A Machine Learning Framework for Handling Unreliable Absence Label and Class Imbalance for Marine Stinger Beaching Prediction
Amuche Ibenegbu, Amandine Schaeffer, Pierre Lafaye de Micheaux, Rohitash Chandra
TL;DR
This study tackles daily bluebottle beaching prediction in Eastern Sydney under unreliable negative labels and severe class imbalance.

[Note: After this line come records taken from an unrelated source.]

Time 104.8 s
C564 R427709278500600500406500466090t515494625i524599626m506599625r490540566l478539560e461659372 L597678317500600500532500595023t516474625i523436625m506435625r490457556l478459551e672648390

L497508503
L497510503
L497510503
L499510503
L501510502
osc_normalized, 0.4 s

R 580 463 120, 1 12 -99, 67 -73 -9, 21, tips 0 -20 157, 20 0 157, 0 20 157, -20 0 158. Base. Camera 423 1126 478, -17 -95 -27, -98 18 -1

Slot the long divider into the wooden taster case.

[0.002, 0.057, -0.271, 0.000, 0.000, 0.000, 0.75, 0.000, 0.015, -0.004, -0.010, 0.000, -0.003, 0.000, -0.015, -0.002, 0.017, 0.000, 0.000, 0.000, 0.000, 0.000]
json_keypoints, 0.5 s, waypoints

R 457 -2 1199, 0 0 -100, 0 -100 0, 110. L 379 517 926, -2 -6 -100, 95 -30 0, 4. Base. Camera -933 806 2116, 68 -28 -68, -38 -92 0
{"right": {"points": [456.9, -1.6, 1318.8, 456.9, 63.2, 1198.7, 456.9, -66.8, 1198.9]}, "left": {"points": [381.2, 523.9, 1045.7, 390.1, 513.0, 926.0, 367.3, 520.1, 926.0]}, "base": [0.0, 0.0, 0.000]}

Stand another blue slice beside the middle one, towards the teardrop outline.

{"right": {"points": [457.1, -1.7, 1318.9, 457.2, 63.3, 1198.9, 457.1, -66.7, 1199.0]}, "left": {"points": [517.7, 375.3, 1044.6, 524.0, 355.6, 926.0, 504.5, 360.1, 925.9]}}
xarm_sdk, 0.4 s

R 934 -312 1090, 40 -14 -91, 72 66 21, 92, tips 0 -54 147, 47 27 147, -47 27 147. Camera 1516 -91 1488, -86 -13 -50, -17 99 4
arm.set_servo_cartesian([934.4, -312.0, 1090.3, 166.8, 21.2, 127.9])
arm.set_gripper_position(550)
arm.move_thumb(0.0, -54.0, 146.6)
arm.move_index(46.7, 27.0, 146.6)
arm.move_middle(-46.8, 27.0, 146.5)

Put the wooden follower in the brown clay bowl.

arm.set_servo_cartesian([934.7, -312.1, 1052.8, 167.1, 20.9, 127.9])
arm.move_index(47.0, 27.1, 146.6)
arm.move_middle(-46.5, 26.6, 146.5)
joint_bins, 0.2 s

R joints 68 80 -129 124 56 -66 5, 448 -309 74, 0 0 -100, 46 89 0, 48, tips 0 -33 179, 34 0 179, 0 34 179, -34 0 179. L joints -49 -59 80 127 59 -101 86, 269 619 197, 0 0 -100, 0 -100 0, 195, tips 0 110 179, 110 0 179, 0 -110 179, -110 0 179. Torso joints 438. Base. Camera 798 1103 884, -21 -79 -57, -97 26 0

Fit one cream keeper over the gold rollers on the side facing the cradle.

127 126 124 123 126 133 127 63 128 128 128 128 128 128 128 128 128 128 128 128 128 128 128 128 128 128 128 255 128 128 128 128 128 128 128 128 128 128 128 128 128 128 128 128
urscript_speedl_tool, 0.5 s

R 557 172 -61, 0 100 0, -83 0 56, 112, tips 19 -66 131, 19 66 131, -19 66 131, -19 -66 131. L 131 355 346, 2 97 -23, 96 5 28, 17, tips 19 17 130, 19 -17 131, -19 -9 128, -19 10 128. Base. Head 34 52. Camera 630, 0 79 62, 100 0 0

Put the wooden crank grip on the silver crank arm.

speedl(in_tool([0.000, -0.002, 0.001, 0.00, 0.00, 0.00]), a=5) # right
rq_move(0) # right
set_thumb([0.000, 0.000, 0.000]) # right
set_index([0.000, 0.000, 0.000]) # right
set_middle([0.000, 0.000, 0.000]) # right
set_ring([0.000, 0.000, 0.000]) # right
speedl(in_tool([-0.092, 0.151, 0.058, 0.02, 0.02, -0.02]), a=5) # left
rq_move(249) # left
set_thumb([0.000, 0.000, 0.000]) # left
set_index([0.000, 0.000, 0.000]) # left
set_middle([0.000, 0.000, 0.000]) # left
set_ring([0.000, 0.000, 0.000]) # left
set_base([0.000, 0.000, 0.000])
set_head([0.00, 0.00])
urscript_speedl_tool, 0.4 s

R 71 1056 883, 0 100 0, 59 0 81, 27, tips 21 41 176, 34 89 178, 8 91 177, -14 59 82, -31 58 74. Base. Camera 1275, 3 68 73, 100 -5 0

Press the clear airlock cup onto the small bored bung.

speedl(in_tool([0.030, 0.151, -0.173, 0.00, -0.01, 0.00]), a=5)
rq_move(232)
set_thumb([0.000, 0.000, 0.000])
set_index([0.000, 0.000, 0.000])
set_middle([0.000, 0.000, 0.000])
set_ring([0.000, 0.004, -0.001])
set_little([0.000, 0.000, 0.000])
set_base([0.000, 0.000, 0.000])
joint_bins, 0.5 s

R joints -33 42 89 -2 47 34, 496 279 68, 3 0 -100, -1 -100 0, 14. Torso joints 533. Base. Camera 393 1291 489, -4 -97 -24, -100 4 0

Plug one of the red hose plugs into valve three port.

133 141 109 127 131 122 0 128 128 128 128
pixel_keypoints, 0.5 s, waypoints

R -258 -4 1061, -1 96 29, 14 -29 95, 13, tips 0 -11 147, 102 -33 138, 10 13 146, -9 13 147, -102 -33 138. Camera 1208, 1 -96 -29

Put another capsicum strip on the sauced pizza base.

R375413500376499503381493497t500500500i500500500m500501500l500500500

It introduces a ML framework combining MLP, Random Forest, and XGBoost with data augmentation (SMOTE, Random Undersampling) and a Synthetic Negative Approach via CT-GAN (plus One-Class SVM) to address unreliable absences. Results show SMOTE fails to resolve class overlap and negatives, while Random Forest with CT-GAN-based synthetic negatives delivers the strongest performance, aided by visualizations (PCA) that reveal improved class separation. Wind direction and seasonal SST (notably February) emerge as key drivers, and the framework provides a practical path toward beaching risk mitigation despite data limitations such as missing population dynamics and life-cycle information.
Abstract
Bluebottles (\textit{Physalia} spp.) are marine stingers resembling jellyfish, whose presence on Australian beaches poses a significant public risk due to their venomous nature. Understanding the environmental factors driving bluebottles ashore is crucial for mitigating their impact, and machine learning tools are to date relatively unexplored. We use bluebottle marine stinger presence/absence data from beaches in Eastern Sydney, Australia, and compare machine learning models (Multilayer Perceptron, Random Forest, and XGBoost) to identify factors influencing their presence. We address challenges such as class imbalance, class overlap, and unreliable absence data by employing data augmentation techniques, including the Synthetic Minority Oversampling Technique (SMOTE), Random Undersampling, and Synthetic Negative Approach that excludes the negative class. Our results show that SMOTE failed to resolve class overlap, but the presence-focused approach effectively handled imbalance, class overlap, and ambiguous absence data. The data attributes such as the wind direction, which is a circular variable, emerged as a key factor influencing bluebottle presence, confirming previous inference studies. However, in the absence of population dynamics, biological behaviours, and life cycles, the best predictive model appears to be Random Forests combined with Synthetic Negative Approach. This research contributes to mitigating the risks posed by bluebottles to beachgoers and provides insights into handling class overlap and unreliable negative class in environmental modelling.